Technically fire requires oxidization (with oxygen or some other oxidizer) and flame requires a gaseous fuel. (Glowing charcoal does not involve flame).

Wood is a gaseous fuel? How about solid rocket fuel?

I was looking at a forum thread about chemistry stuff and the debate about the definitions of flame and fire raged on (pun intended) for many pages.

Since I was a kid I always wondered what, exactly, fire was. In simple terms, it is gas that is hot enough to produce light, similar to metal that is red hot and produces light.
 

GoldDigger

Moderator
Staff member
Location
Placerville, CA, USA
Occupation
Retired PV System Designer
Wood is a gaseous fuel? How about solid rocket fuel?
What is burning in a wood fire is components of the wood which have been converted to gasses by the heat of the flame.
When the flame is separated from the fuel, that requires that what is burning in the flame itself is in fact a gas.
The non-volatile components of the wood get oxidized too, except for what is left in the form of ash, but they do not form the flame.

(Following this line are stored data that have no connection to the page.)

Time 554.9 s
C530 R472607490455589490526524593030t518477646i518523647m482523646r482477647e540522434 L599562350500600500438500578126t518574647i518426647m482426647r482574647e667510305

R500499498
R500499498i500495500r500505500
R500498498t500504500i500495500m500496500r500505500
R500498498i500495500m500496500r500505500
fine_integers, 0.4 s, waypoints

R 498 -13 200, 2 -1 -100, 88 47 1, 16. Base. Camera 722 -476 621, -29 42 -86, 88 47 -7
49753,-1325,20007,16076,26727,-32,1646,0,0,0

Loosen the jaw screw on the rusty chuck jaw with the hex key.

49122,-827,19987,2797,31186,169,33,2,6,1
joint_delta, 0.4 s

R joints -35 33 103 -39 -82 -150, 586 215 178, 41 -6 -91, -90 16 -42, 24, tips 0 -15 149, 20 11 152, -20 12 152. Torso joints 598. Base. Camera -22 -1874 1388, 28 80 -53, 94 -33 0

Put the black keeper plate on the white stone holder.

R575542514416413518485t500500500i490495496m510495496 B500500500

I do not know enough about solid rocket fuel to say for sure, but I suspect that it volatilizes too.
 

qcroanoke

Sometimes I don't know if I'm the boxer or the bag
Location
Roanoke, VA.
Occupation
Sorta retired........
What is burning in a wood fire is components of the wood which have been converted to gasses by the heat of the flame.
When the flame is separated from the fuel, that requires that what is burning in the flame itself is in fact a gas.
The non-volatile components of the wood get oxidized too, except for what is left in the form of ash, but they do not form the flame.
well, that goes without saying.........

:huh: :lol:
 

ggunn

PE (Electrical), NABCEP certified
Location
Austin, TX, USA
Occupation
Consulting Electrical Engineer - Photovoltaic Systems
The short answer is no, oxygen is not an explosive gas but it can make other stuff explosive.